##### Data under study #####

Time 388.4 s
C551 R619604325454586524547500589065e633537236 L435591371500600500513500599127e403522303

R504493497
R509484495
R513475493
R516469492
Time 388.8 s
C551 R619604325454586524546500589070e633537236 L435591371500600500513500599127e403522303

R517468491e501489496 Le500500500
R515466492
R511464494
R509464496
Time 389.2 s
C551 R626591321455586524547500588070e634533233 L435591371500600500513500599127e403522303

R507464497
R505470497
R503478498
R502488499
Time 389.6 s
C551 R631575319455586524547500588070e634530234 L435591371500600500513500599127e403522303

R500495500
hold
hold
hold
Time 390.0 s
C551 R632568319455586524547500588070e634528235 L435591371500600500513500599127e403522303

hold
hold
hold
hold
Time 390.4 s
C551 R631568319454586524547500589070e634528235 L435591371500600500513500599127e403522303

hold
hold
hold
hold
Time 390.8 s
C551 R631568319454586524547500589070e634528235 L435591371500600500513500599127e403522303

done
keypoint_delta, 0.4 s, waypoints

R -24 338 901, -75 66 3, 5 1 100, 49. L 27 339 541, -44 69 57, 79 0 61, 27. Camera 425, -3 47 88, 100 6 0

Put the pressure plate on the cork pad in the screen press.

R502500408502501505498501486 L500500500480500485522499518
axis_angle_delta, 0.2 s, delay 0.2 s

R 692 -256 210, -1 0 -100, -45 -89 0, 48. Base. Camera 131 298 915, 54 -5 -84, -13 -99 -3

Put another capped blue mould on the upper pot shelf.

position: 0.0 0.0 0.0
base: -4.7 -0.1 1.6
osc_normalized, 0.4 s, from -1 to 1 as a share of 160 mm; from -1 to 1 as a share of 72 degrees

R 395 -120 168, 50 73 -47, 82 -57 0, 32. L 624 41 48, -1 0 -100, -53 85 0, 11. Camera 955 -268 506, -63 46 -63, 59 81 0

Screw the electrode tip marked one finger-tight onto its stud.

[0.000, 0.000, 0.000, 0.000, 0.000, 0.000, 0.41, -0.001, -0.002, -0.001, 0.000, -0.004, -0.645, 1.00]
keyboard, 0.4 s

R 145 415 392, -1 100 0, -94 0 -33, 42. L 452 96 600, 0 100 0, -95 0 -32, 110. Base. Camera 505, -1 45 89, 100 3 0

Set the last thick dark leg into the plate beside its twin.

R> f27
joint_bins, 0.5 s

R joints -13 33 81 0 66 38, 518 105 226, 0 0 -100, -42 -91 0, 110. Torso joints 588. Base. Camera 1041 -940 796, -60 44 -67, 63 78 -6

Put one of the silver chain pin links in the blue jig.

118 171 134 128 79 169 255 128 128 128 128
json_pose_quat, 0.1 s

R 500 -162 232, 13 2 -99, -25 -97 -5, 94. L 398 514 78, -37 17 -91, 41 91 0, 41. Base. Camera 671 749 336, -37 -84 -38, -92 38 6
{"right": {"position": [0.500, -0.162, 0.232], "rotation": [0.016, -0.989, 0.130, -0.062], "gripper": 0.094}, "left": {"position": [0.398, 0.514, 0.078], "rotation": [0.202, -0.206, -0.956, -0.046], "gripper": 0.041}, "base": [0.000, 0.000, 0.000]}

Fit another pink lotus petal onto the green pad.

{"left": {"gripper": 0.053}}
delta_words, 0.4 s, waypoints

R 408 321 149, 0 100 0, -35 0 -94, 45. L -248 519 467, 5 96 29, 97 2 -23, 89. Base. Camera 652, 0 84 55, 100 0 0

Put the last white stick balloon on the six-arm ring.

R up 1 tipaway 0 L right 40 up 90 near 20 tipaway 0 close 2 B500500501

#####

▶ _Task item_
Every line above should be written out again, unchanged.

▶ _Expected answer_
Time 388.4 s
C551 R619604325454586524547500589065e633537236 L435591371500600500513500599127e403522303

R504493497
R509484495
R513475493
R516469492
Time 388.8 s
C551 R619604325454586524546500589070e633537236 L435591371500600500513500599127e403522303

R517468491e501489496 Le500500500
R515466492
R511464494
R509464496
Time 389.2 s
C551 R626591321455586524547500588070e634533233 L435591371500600500513500599127e403522303

R507464497
R505470497
R503478498
R502488499
Time 389.6 s
C551 R631575319455586524547500588070e634530234 L435591371500600500513500599127e403522303

R500495500
hold
hold
hold
Time 390.0 s
C551 R632568319455586524547500588070e634528235 L435591371500600500513500599127e403522303

hold
hold
hold
hold
Time 390.4 s
C551 R631568319454586524547500589070e634528235 L435591371500600500513500599127e403522303

hold
hold
hold
hold
Time 390.8 s
C551 R631568319454586524547500589070e634528235 L435591371500600500513500599127e403522303

done
keypoint_delta, 0.4 s, waypoints

R -24 338 901, -75 66 3, 5 1 100, 49. L 27 339 541, -44 69 57, 79 0 61, 27. Camera 425, -3 47 88, 100 6 0

Put the pressure plate on the cork pad in the screen press.

R502500408502501505498501486 L500500500480500485522499518
axis_angle_delta, 0.2 s, delay 0.2 s

R 692 -256 210, -1 0 -100, -45 -89 0, 48. Base. Camera 131 298 915, 54 -5 -84, -13 -99 -3

Put another capped blue mould on the upper pot shelf.

position: 0.0 0.0 0.0
base: -4.7 -0.1 1.6
osc_normalized, 0.4 s, from -1 to 1 as a share of 160 mm; from -1 to 1 as a share of 72 degrees

R 395 -120 168, 50 73 -47, 82 -57 0, 32. L 624 41 48, -1 0 -100, -53 85 0, 11. Camera 955 -268 506, -63 46 -63, 59 81 0

Screw the electrode tip marked one finger-tight onto its stud.

[0.000, 0.000, 0.000, 0.000, 0.000, 0.000, 0.41, -0.001, -0.002, -0.001, 0.000, -0.004, -0.645, 1.00]
keyboard, 0.4 s

R 145 415 392, -1 100 0, -94 0 -33, 42. L 452 96 600, 0 100 0, -95 0 -32, 110. Base. Camera 505, -1 45 89, 100 3 0

Set the last thick dark leg into the plate beside its twin.

R> f27
joint_bins, 0.5 s

R joints -13 33 81 0 66 38, 518 105 226, 0 0 -100, -42 -91 0, 110. Torso joints 588. Base. Camera 1041 -940 796, -60 44 -67, 63 78 -6

Put one of the silver chain pin links in the blue jig.

118 171 134 128 79 169 255 128 128 128 128
json_pose_quat, 0.1 s

R 500 -162 232, 13 2 -99, -25 -97 -5, 94. L 398 514 78, -37 17 -91, 41 91 0, 41. Base. Camera 671 749 336, -37 -84 -38, -92 38 6
{"right": {"position": [0.500, -0.162, 0.232], "rotation": [0.016, -0.989, 0.130, -0.062], "gripper": 0.094}, "left": {"position": [0.398, 0.514, 0.078], "rotation": [0.202, -0.206, -0.956, -0.046], "gripper": 0.041}, "base": [0.000, 0.000, 0.000]}

Fit another pink lotus petal onto the green pad.

{"left": {"gripper": 0.053}}
delta_words, 0.4 s, waypoints

R 408 321 149, 0 100 0, -35 0 -94, 45. L -248 519 467, 5 96 29, 97 2 -23, 89. Base. Camera 652, 0 84 55, 100 0 0

Put the last white stick balloon on the six-arm ring.

R up 1 tipaway 0 L right 40 up 90 near 20 tipaway 0 close 2 B500500501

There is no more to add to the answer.